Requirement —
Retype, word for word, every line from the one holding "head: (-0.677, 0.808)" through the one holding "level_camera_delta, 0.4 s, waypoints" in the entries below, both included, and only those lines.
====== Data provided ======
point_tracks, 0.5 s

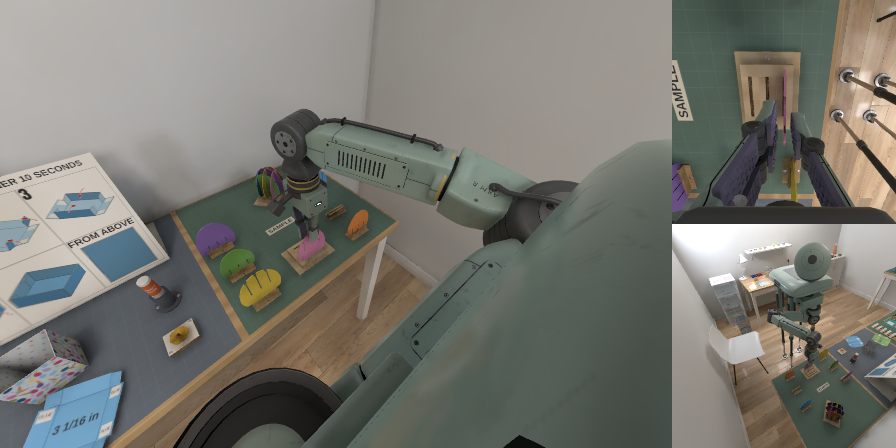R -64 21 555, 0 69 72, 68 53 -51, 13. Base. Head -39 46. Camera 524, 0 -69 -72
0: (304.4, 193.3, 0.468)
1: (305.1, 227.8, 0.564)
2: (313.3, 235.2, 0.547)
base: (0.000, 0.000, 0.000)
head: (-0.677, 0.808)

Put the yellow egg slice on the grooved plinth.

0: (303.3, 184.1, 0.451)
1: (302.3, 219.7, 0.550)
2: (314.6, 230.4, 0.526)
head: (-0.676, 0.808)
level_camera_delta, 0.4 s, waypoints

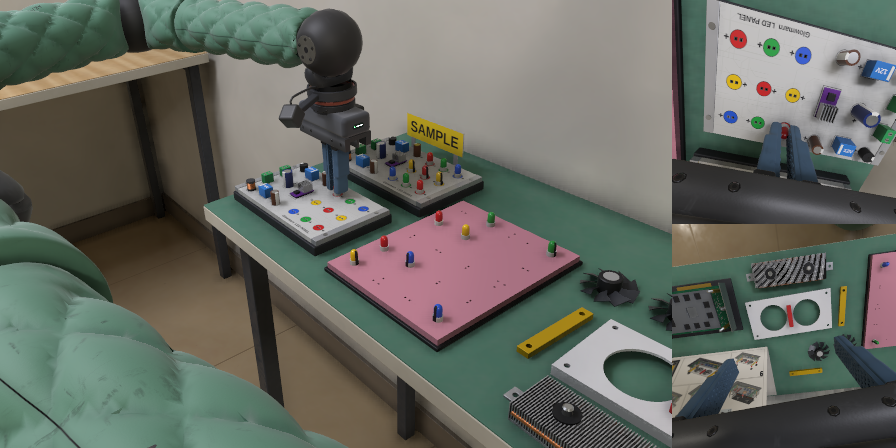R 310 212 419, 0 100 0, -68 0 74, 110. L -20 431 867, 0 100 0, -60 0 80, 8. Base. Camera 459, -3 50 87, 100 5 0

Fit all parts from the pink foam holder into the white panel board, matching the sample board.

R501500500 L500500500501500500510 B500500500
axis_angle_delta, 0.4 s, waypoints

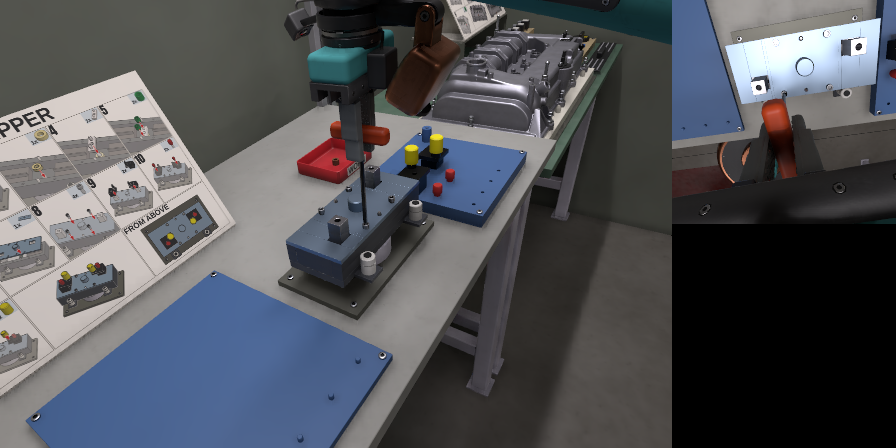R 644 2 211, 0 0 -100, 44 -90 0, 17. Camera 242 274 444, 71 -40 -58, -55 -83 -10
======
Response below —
head: (-0.677, 0.808)

Put the yellow egg slice on the grooved plinth.

0: (303.3, 184.1, 0.451)
1: (302.3, 219.7, 0.550)
2: (314.6, 230.4, 0.526)
head: (-0.676, 0.808)
level_camera_delta, 0.4 s, waypoints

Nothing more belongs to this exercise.